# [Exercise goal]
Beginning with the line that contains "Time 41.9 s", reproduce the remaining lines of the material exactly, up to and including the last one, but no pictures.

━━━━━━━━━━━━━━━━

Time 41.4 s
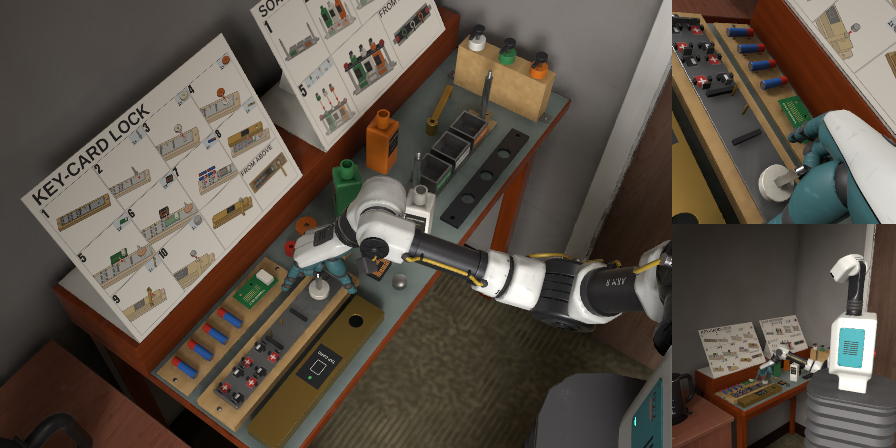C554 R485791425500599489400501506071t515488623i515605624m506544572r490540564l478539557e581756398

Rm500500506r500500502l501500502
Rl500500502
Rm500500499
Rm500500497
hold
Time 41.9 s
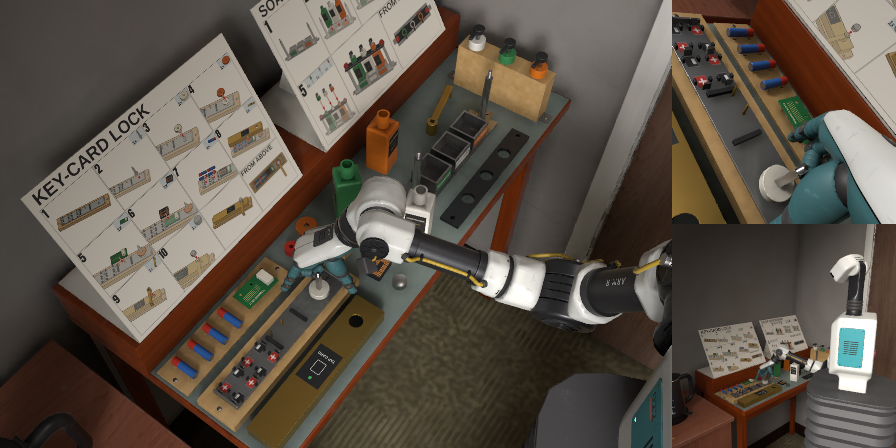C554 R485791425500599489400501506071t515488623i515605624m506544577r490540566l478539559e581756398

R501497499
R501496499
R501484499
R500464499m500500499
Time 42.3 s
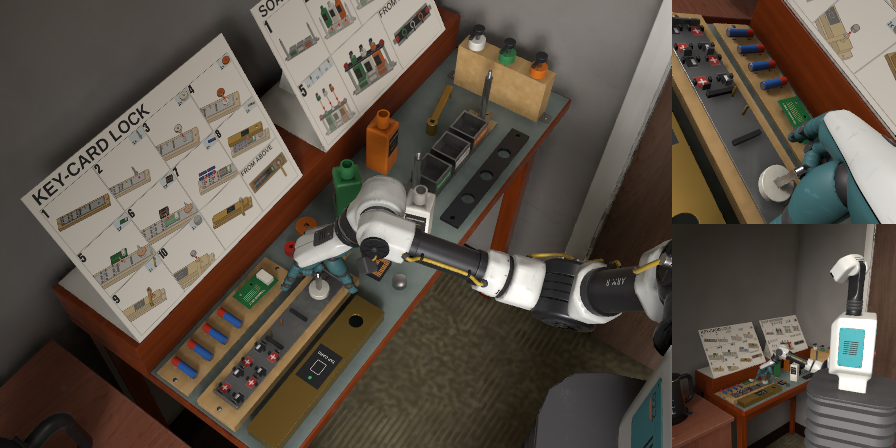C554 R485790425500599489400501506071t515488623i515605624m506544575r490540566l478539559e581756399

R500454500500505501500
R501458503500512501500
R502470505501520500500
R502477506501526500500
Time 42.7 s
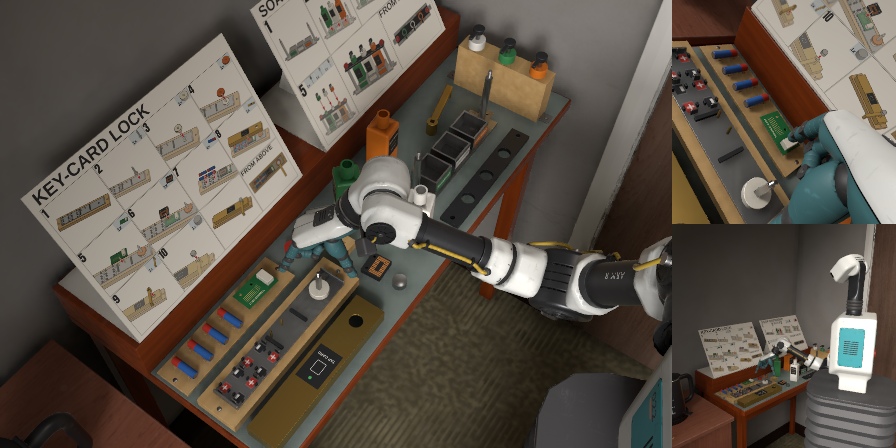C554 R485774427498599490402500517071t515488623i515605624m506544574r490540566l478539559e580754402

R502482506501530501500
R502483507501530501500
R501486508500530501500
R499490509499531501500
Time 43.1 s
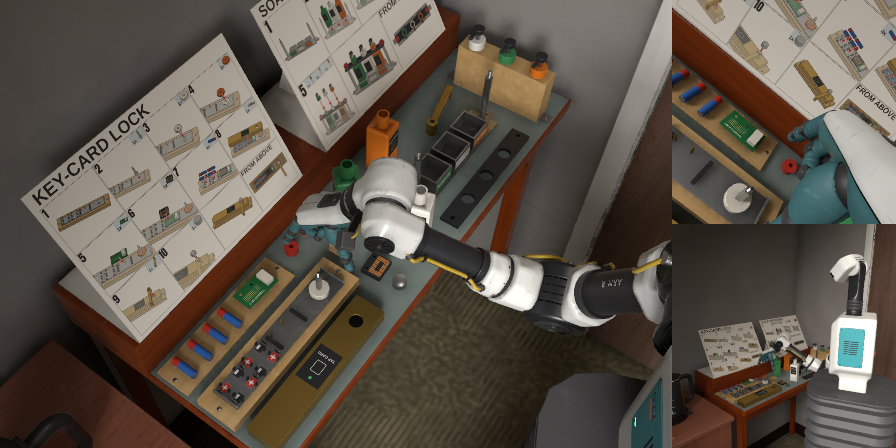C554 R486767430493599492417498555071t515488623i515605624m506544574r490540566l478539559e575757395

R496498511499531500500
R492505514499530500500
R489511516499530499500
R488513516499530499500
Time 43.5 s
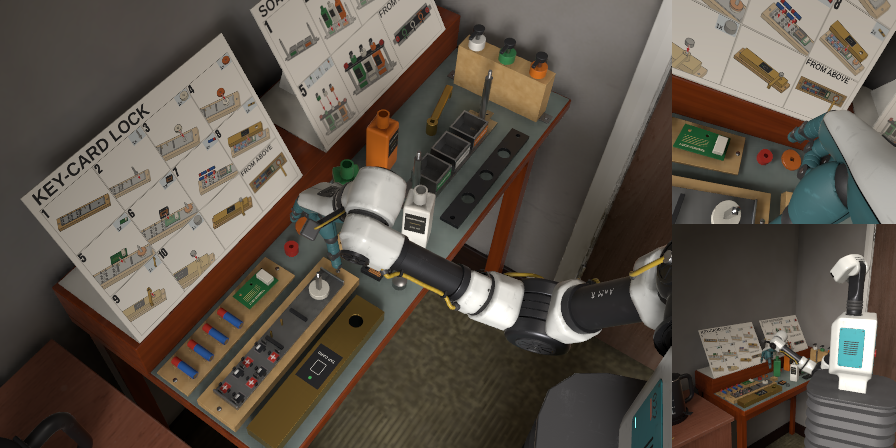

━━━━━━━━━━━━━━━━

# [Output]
Time 41.9 s
C554 R485791425500599489400501506071t515488623i515605624m506544577r490540566l478539559e581756398

R501497499
R501496499
R501484499
R500464499m500500499
Time 42.3 s
C554 R485790425500599489400501506071t515488623i515605624m506544575r490540566l478539559e581756399

R500454500500505501500
R501458503500512501500
R502470505501520500500
R502477506501526500500
Time 42.7 s
C554 R485774427498599490402500517071t515488623i515605624m506544574r490540566l478539559e580754402

R502482506501530501500
R502483507501530501500
R501486508500530501500
R499490509499531501500
Time 43.1 s
C554 R486767430493599492417498555071t515488623i515605624m506544574r490540566l478539559e575757395

R496498511499531500500
R492505514499530500500
R489511516499530499500
R488513516499530499500
Time 43.5 s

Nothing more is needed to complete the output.